I did it on my 72 combat years back . Can't recall details but yes it was done with the gearbox stripped down , yet still in the cradle .
 
I did it on my 72 combat years back . Can't recall details but yes it was done with the gearbox stripped down , yet still in the cradle .
Sleeve gear still in the shell?

72 Combat would have zero circlips. I don't think the OP mentioned what bike. I would be really shocked to hear that someone with two circlips was able to change the bushing with the sleeve gear in the shell and even more shocked if the sleeve gear was in the shell in the cradle! I learned long ago to not say things are impossible, but...

Also, when you're down to a sleeve gear and sprocket, why do it in the shell?
 
It’s a 1973 750, and I’m aware that everything has to come out to do this work. I’ve been through the gearbox before, when it was out of the bike, but not for bushings.
 
It’s a 1973 750, and I’m aware that everything has to come out to do this work. I’ve been through the gearbox before, when it was out of the bike, but not for bushings.
OK, to me, sleeve gear on the bench is quite different than the original question or people saying the bushing(s) can be replaced in situ.

If the actual question is can the sleeve gear be removed from the gearbox shell while the gearbox shell remains in the cradle, the answer is yes, no problem.
 
The old bushings drifted out just fine, and the new ones squeezed in easily on the vice with the appropriate sized socket to push against the bushings, just like Norman Whites book said they would. I installed three, as recommended somewhere in this forum, maybe one of Hobot’s ideas. Mainshaft spins free, so no need for reaming. I used the genuine article bushings from Andover Norton.
 
Perfect time for this topic. I too am rebuilding my 73 commando gearbox. All bearings now successfully replaced, I just need to press in the new sleeve gear bushes. I am a little concerned though as my genuine AN bushes measure 0.905" OD and my sleeve gear measures 0.900" ID. That seems like an awful lot of interference fit!
1973x75, I don't suppose you made any of these measurements to compare with? You didn't mention it, but I also presume you had to put a chamfer on the bushes before pressing them in.
So, am I unduly worrying about a 0.005" interference fit?
 
I didn’t take any measurements, just trusted that everything that got delivered to me was the right size. I didn’t chamfer them, either. What I did, was give them a gentle tap with a small hammer, against the socket of course, and that was enough to set them straight on, then proceeded to squeeze them in on the vice.
 
Perfect time for this topic. I too am rebuilding my 73 commando gearbox. All bearings now successfully replaced, I just need to press in the new sleeve gear bushes. I am a little concerned though as my genuine AN bushes measure 0.905" OD and my sleeve gear measures 0.900" ID. That seems like an awful lot of interference fit!
1973x75, I don't suppose you made any of these measurements to compare with? You didn't mention it, but I also presume you had to put a chamfer on the bushes before pressing them in.
So, am I unduly worrying about a 0.005" interference fit?
Assuming your measurements are correct, the bushings will be forced to shrink .005". Sometimes bushings are made with the shrink in mind - don't know if these are. Try a bushing on the shaft before installing. If it seems loose, you're probably OK, if it feels "right" be ready to ream.

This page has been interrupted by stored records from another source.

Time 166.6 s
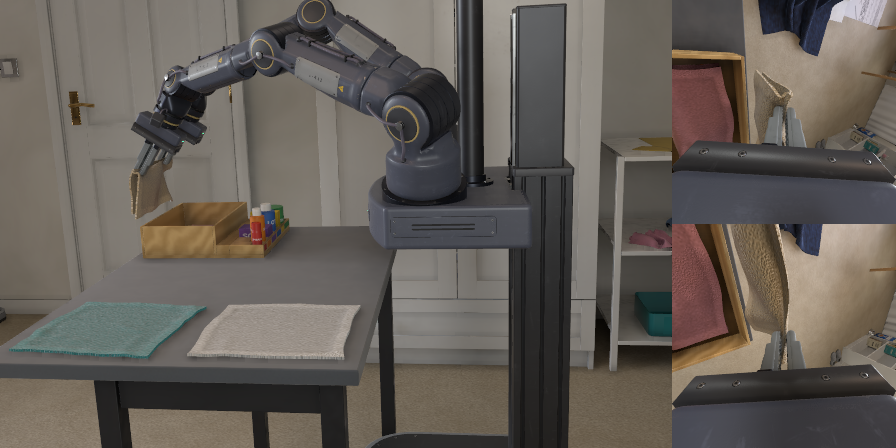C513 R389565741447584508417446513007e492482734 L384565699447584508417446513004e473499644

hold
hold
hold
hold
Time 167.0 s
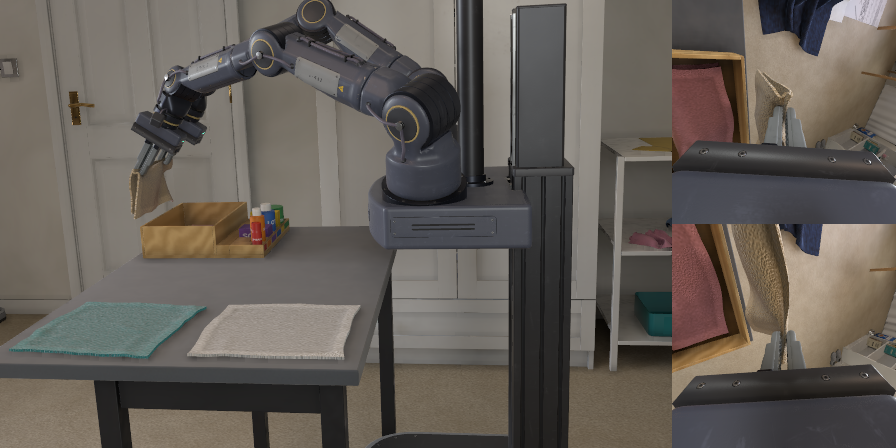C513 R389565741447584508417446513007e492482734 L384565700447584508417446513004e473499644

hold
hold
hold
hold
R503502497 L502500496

If measuring with cheap calipers, they may be getting the inside and outside measurements wrong. A .001" interference fit takes substantial pressure to install so .005" is a lot! Also, some of the non-AN sleeve gears or old AN sleeve gears may well be a different bore than the ones AN sells today.
 
Well, I'm using a quality Mitutoyo digital caliper, and all other shaft/bearing measurements have been where I would expect. And the bushings I pulled out had an OD of 0.901", so I think my sleeve gear ID measurement of 0.900" is pretty accurate.

The new bushes fit over the main shaft perfectly, both in feel, and measurement wise with a 0.002" clearance. But presenting the bushes up to the sleeve gear feels a mile off. Absolutely no chance of easing them in to a starting position for pressing.

So I'm wondering if you are right Greg in that I have an undersized sleeve gear. I'm 99% certain it's original. Any chance that anyone out there has a sleeve gear that they could measure the ID? Or perhaps a spec from AN? Thanks.
 
Well, I'm using a quality Mitutoyo digital caliper, and all other shaft/bearing measurements have been where I would expect. And the bushings I pulled out had an OD of 0.901", so I think my sleeve gear ID measurement of 0.900" is pretty accurate.

The new bushes fit over the main shaft perfectly, both in feel, and measurement wise with a 0.002" clearance. But presenting the bushes up to the sleeve gear feels a mile off. Absolutely no chance of easing them in to a starting position for pressing.

So I'm wondering if you are right Greg in that I have an undersized sleeve gear. I'm 99% certain it's original. Any chance that anyone out there has a sleeve gear that they could measure the ID? Or perhaps a spec from AN? Thanks.
I suppose it's possible that the OD of the new bushing is wrong. Since you pulled out a .901" and you have a .905". Try measuring the wall thickness of the old and new. Generally, AN parts are correct but they sometimes get a bad batch of a part and don't always catch it - especially if it's a trusted supplier.

At least it's easier to reduce the OD of the bushing than increase the ID of the sleeve gear. Also, a chamfer on the leading edge of the bushing would hurt nothing and help get it started. I have sleeve gears but all have good bushings so I can't measure for you.

Write technical@andover-norton.co.uk and explain the problem. They may have an answer and if the bushings are out of spec they will want to know.
 
So I figured this out with a little experimentation, and ultimately a very good outcome.
Before I started my gearbox rebuild I bought a full AN gearbox rebuild kit, which comes with two short (0.88") sleeve gear bushings. I also bought a pair of the later 1.2" bushings, which meant that I had the two short bushings to experiment with. Note that all the bushings did have the same ID's and OD's. The OD's being 0.905". Remember my sleeve gear ID is 0.900"
So with the help of a friend and his lathe, we cut a chamfer on a short bushing and then with the sleeve gear in the chuck and using the tail stock as a press we very squarely drove the bushing into the sleeve gear. Amazingly it went into the sleeve gear without too much force - most of you will know that a tail stock isn't really designed as a press!
With it pressed in about 3/16" we stopped there and pressed it back out to see what it looked like.
As you can see in the photo, the rough sintered surface has been "smooshed" flat. That OD is now 0.902"
With this success, we used the same process to fully press in the longer 1.2" bushings into each end of the sleeve gear.
The wonderful thing is that even though we started with a 0.005" interference, the ID only decreased by 0.0005" and thus no reaming was necessary.

What I took away from this is that these sintered sleeve gear bushings are quite different is structure to the other solid bushings used in the gearbox, and that sintered bushings need a larger interference fit due to the relative "softness" of the material.

Hope this helps anyone facing the same dilemma.

Sleeve gear bushings


Sleeve gear bushings
 
I submerge the sintered bronze bushes in oil the night before to saturate them. It is easier to press in. I use the longer Mk III bushes as these tend to not rotate with in the 4th gear sleeve.
If you use A.N. products you don't need to ream them, at least that is what I have found.